The 15-0 vote gives the Expert Panel on the Illegal Exploitation of Natural Resources and Other Forms of Wealth of the Democratic Republic of the Congo until 31 October to complete its mandate, at the end of which it will submit a final report to the Council.

The resolution noted "with great concern" that plundering continued, especially in the eastern part of the DRC, and stressed that "appropriate action should be taken with regard to those responsible for such activities."

The Council "reiterates its demand that all states concerned take immediate steps to end the illegal exploitation of nature," the resolution added.

In a report to the Council last year, Panel Chairman Mahmoud Kassem said it had identified three "elite networks" that had carved out separate spheres of economic control in the country over the past four years.

"The elite networks' grip on the DRC's economy extends far beyond precious natural resources to encompass territory, fiscal revenues and trade in general," he added.

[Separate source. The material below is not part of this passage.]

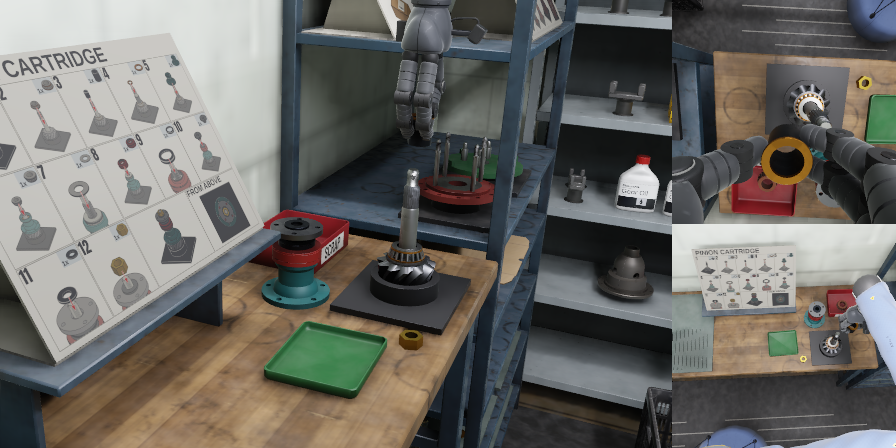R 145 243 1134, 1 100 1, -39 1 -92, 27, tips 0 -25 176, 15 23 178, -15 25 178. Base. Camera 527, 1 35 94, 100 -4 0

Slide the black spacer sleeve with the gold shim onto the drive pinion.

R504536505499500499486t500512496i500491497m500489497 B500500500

He said the networks' activities involved highly organized and documented systems of embezzlement, tax fraud, extortion, kickbacks, false invoicing, asset-stripping of State companies and secret profit-sharing agreements, and that these activities were orchestrated in a manner that closely resembled criminal operations.

"The networks collaborate with organized criminal groups, some of them transnational organizations in order to maximize profits," he stated, adding that they use those criminal groups for discreet military operations, money laundering, illegal currency transactions, counterfeiting operations, arms trafficking, smuggling and many other activities aimed at political destabilization.

The war economy directed by these networks functions under the cover of armed conflict, manipulation of ethnic tensions and generalized violence that generate enormous profits for "small coteries of powerful individuals or the commercial wing on military institutions," Mr. Kassem said. The activities drain the DRC's treasury of revenues at the national and local levels and leave the population without basic services.